En un momento de su relato el autor aclara también que, durante toda su vida, siempre tomó notas…, excepto aquellos años de infancia: «Mis únicos años en blanco son, pues, los diez años primeros de mi vida, esos años que estoy tratando de rescatar con la sola ayuda de la memoria, de una memoria, si se quiere, precoz. Todo lo que refiero aquí lo recuerdo directamente o recuerdo que me lo contaron hace mucho». Este modo peculiar en que se graba lo que uno vivió en la infancia tiene aquí una componente particular, a la que se refiere Aquilino Duque cuando cierra su libro, igual que lo abrió, con una referencia a los reyes Magos: «Mi madre me llamó un tiempo Melchor; mi tía Manuela me decía que era un rey mago; la fiesta de Reyes, ya dije, es la fiesta que nadie me puede quitar y en la que siempre me quise identificar con los que trajeron el oro, el incienso y la mirra. Pero esos reyes venían de Oriente, y uno traía un caballo, y otro un camello, y otro un elefante, y por eso, pensándolo mejor, más que con tal o cual rey, por mago que sea, prefiero ahora identificarme con su cabalgadura, pero no con cualquiera, sino con el elefante precisamente. Y es que en punto a memoria, los elefantes tienen mucha, los reyes bastante menos. La sabiduría de aquel mago de Oriente estuvo en traer un elefante para que recordara por él. Aquel rey mago trajo su memoria por cabalgadura. La memoria es el elefante del rey».

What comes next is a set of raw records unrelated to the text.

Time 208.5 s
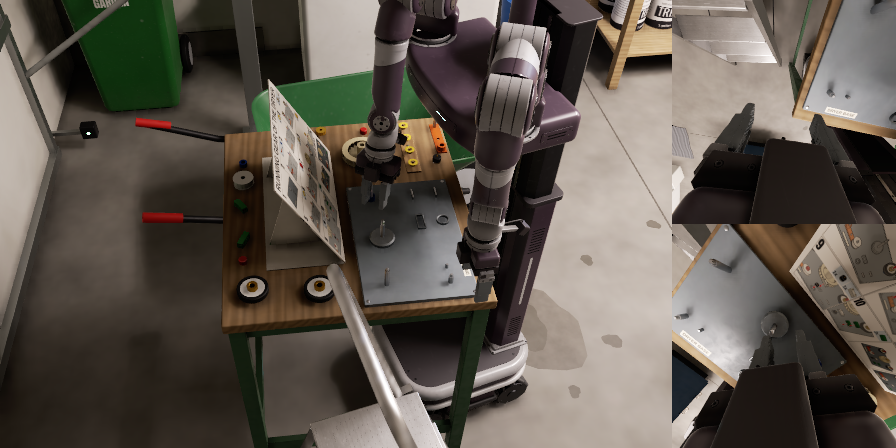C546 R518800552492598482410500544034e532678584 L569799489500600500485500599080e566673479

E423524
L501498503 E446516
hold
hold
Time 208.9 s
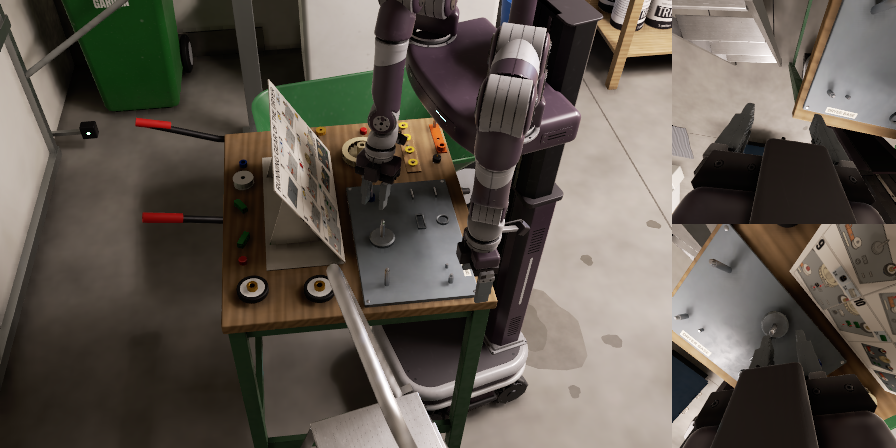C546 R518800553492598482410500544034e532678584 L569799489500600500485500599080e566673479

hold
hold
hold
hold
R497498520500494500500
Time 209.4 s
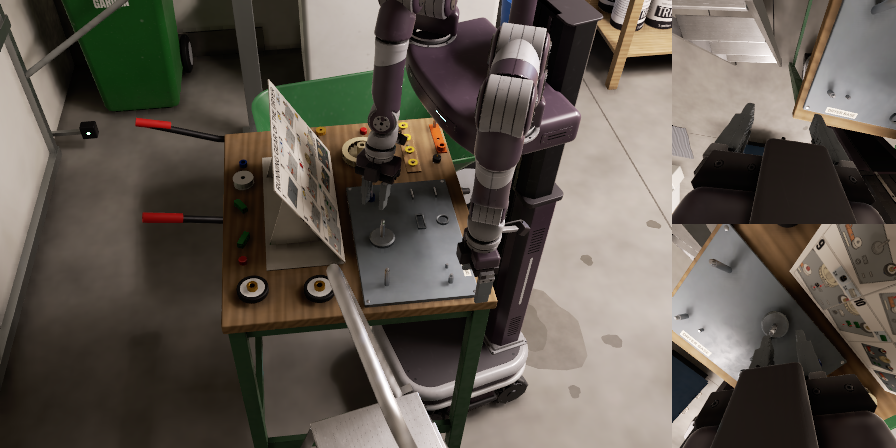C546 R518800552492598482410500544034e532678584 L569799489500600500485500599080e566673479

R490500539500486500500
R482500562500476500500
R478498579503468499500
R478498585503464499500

«Emperador en una gota de luz»

Además de lo dicho, otro buen motivo para incluir esta narración aquí es el interés del autor en hacer frente a cualquier visión trágica de la infancia. O, al menos, así cabe leer este largo pero brillante y jugoso párrafo: «Por trágicos y míseros que hayan sido los tiempos, la niñez es siempre una edad de oro. A Ortega y Gasset lo mandaron de niño interno al colegio malagueño de El Palo. Me figuro que un colegio de jesuitas a últimos del siglo XIX no correspondía a la idea que un niño pudiera tener del paraíso terrenal y, sin embargo, al evocar aquellos años, Ortega llegó a escribir: “Yo fui emperador en una gota de luz”. En esa gota de luz hemos vivido todos y algunos seguimos alumbrándonos con ella. Ya entonces, yo al menos, no tenía más remedio que vislumbrar las sombras que rodeaban aquella gota de luz, pero aun así son gratos mis recuerdos, y mi historia, con sombras o sin ellas, tuvo un final feliz. Las sombras pasan, la luz permanece. A esa edad los disgustos se olvidan con rapidez; de la miseria sólo se ve el lado cómico y de la tragedia el heroico. Ya sé que andan por ahí visiones sórdidas y sombrías de la niñez, pero a mi modo de ver esas visiones no son otra cosa que una proyección sobre la niñez de las frustraciones y resentimientos de la vida adulta. Desde la frustración y el resentimiento se ha evocado más de una vez la infancia en un internado, y es que es más fácil y socorrido echarles la culpa a los padres y a los maestros de las malas notas que se sacan en la vida que no atribuírselas a taras inconfesables. Es la técnica de los autores de Confesiones, grandes hipócritas algunos de ellos. (…) Yo, si tengo algún resentimiento y alguna frustración, son los de no haber pasado por aquellos internados donde los niños bien lo pasaban tan mal».